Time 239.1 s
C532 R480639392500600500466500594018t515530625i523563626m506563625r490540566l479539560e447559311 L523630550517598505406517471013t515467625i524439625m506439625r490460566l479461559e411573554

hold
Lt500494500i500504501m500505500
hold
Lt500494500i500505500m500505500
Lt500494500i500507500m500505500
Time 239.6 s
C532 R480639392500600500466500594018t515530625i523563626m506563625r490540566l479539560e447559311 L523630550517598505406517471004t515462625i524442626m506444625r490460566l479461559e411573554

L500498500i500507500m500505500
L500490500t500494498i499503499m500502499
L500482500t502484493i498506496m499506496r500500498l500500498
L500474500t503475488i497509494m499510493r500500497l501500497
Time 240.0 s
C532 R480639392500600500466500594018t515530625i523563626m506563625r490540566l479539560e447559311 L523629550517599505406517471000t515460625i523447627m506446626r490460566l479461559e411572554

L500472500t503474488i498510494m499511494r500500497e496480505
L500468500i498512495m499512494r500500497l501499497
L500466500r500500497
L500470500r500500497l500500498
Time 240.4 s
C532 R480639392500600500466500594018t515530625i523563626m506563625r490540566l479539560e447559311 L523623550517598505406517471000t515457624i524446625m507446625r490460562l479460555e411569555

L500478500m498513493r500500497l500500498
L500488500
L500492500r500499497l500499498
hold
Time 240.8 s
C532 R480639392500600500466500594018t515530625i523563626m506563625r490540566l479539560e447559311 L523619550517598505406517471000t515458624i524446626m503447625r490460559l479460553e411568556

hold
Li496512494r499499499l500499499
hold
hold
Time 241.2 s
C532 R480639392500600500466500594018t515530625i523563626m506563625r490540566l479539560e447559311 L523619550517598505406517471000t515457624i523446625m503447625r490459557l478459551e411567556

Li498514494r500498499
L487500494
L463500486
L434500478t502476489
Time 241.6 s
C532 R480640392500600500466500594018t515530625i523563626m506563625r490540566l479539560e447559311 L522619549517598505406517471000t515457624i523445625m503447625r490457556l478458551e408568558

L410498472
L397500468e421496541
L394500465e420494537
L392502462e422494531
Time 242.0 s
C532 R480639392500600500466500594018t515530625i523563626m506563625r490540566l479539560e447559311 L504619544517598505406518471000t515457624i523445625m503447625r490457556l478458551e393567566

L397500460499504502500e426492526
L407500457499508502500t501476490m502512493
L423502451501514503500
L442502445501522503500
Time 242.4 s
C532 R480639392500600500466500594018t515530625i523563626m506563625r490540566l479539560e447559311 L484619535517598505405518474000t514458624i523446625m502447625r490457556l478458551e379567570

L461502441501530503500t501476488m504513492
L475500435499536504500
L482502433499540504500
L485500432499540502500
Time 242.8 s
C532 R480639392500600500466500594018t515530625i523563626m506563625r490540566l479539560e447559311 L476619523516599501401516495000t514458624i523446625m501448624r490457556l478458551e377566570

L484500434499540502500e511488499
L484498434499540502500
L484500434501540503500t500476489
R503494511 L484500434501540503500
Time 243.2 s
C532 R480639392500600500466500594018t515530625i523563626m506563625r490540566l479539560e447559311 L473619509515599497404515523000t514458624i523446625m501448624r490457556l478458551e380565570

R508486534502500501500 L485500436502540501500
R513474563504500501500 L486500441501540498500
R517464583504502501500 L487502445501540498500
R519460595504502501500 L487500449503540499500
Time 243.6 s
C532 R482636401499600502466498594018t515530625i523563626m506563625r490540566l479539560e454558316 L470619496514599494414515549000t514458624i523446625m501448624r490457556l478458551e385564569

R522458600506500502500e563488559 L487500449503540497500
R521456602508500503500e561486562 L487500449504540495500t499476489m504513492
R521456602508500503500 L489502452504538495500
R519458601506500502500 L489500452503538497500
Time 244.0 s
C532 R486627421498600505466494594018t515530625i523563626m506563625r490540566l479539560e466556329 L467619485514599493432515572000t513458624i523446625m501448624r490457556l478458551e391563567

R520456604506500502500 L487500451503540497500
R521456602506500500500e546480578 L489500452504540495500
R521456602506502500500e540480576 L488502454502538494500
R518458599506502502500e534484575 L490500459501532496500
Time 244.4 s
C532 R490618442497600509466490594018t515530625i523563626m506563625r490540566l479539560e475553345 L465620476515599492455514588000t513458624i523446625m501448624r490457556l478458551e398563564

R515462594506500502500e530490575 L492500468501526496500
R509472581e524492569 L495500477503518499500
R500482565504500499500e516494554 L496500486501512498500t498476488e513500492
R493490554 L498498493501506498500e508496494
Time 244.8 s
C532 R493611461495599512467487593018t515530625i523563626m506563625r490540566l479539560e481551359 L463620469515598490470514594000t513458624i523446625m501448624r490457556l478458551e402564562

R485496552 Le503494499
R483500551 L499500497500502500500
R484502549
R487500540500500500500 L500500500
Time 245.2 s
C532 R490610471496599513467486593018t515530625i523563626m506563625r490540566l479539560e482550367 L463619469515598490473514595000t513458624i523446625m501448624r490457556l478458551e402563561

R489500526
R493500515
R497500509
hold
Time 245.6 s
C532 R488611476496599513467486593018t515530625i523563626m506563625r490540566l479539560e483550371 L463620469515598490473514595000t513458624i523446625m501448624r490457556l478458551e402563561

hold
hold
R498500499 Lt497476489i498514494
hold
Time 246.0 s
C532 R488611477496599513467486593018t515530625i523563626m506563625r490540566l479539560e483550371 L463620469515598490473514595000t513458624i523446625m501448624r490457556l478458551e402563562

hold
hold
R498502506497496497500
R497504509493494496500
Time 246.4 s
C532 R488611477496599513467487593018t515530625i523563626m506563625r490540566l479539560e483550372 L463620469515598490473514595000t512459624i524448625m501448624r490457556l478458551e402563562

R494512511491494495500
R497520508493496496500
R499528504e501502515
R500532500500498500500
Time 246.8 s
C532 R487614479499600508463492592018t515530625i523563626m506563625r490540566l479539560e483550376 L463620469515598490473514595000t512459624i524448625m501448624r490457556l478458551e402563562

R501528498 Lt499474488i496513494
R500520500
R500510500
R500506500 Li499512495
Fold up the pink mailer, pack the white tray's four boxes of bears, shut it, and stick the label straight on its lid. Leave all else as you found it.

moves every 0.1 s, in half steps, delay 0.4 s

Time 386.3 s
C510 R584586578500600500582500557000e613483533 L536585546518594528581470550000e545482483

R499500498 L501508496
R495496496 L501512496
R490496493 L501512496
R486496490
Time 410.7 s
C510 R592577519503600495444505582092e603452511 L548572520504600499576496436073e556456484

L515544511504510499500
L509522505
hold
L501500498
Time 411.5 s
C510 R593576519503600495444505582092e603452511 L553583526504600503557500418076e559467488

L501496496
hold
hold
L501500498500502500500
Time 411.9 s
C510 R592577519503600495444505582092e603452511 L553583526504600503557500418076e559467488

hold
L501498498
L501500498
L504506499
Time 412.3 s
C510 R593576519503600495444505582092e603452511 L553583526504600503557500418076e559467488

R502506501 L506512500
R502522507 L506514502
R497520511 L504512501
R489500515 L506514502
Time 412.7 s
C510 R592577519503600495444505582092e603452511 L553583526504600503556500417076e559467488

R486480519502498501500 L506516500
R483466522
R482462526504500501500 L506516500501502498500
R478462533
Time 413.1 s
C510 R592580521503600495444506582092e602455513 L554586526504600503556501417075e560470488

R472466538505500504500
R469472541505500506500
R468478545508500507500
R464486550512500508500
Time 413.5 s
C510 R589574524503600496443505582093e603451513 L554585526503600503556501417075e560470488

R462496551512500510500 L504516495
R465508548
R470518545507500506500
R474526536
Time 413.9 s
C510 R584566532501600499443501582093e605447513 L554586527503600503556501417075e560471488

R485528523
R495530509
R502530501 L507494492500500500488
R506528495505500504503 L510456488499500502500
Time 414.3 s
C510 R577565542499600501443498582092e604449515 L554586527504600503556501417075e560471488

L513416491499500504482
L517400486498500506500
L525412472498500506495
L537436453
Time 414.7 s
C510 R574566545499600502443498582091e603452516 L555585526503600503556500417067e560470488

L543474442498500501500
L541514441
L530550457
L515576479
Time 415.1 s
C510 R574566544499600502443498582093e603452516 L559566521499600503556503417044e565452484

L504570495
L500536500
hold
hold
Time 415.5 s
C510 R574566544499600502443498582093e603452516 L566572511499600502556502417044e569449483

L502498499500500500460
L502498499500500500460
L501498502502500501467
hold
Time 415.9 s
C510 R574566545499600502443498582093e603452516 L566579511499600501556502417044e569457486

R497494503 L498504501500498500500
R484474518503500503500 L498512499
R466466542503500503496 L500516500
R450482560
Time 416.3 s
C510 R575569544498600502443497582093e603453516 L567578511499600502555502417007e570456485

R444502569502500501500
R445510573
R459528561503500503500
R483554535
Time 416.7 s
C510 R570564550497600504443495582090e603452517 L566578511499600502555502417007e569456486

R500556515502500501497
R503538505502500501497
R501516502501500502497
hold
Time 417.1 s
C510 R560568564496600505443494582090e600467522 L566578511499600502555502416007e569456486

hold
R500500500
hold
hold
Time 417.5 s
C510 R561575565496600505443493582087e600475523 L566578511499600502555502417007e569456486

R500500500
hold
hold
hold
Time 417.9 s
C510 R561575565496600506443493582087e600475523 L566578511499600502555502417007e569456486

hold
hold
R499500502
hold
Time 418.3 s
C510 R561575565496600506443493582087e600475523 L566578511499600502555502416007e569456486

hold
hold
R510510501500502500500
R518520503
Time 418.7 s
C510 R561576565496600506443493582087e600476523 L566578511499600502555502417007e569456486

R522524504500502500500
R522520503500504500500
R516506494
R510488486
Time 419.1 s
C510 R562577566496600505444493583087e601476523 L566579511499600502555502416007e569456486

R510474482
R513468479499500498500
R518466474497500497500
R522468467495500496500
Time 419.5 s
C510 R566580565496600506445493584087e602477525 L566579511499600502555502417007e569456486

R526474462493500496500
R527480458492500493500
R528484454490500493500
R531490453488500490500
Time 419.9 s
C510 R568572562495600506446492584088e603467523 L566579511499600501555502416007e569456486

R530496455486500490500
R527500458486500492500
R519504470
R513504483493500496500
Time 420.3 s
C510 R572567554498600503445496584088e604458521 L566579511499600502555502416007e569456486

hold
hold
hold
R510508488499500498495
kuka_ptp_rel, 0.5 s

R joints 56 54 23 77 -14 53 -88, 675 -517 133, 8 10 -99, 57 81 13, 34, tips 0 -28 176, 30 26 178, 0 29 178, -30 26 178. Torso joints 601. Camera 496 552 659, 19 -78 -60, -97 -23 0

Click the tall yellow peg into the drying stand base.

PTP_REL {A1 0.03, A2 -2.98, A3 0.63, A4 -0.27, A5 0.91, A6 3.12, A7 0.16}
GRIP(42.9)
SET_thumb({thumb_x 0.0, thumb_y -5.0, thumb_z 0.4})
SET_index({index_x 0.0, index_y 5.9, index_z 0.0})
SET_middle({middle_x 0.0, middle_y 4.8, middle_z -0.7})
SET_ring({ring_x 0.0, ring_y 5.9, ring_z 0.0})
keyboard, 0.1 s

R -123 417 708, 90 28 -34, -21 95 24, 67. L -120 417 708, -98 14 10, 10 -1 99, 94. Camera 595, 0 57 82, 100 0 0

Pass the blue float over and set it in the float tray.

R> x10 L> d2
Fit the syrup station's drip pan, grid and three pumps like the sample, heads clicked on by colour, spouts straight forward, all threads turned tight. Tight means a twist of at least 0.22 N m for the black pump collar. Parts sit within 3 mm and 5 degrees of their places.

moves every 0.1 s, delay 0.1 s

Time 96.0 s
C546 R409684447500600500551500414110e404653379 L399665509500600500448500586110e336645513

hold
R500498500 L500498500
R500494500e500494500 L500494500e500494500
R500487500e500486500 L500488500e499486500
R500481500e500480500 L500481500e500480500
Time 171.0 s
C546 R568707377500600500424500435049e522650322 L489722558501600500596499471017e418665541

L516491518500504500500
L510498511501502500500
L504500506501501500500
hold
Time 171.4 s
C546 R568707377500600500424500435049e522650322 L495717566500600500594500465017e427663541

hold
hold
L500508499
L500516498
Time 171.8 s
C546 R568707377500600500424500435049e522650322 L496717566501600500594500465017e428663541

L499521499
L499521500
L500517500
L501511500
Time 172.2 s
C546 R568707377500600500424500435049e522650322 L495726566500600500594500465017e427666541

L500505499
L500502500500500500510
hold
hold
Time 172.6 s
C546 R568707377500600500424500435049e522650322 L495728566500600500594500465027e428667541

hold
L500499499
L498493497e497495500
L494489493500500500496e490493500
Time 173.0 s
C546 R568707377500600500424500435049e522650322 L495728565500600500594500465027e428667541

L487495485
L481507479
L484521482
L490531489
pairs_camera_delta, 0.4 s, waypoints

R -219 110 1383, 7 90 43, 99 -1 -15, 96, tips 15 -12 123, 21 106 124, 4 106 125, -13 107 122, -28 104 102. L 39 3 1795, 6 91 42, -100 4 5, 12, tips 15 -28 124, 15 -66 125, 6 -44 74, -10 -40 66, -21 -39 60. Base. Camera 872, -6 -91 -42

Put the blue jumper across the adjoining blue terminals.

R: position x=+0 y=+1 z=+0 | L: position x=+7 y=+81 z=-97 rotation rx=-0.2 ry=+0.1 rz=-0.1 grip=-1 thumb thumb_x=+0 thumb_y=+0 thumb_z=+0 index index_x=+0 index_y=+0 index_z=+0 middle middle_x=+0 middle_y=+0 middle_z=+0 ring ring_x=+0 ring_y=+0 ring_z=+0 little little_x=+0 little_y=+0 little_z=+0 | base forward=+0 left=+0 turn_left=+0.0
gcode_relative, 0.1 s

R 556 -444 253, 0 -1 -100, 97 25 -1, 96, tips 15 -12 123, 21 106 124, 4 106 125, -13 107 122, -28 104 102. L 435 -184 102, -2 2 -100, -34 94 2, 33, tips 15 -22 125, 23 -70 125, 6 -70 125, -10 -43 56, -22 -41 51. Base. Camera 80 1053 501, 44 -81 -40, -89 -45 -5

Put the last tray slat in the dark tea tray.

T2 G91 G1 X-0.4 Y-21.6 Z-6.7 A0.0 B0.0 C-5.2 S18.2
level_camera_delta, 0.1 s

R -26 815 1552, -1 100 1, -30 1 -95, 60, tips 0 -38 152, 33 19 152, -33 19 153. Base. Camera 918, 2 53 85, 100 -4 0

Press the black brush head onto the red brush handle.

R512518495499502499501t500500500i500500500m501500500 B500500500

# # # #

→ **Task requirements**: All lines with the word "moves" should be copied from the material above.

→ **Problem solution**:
moves every 0.1 s, in half steps, delay 0.4 s
moves every 0.1 s, delay 0.1 s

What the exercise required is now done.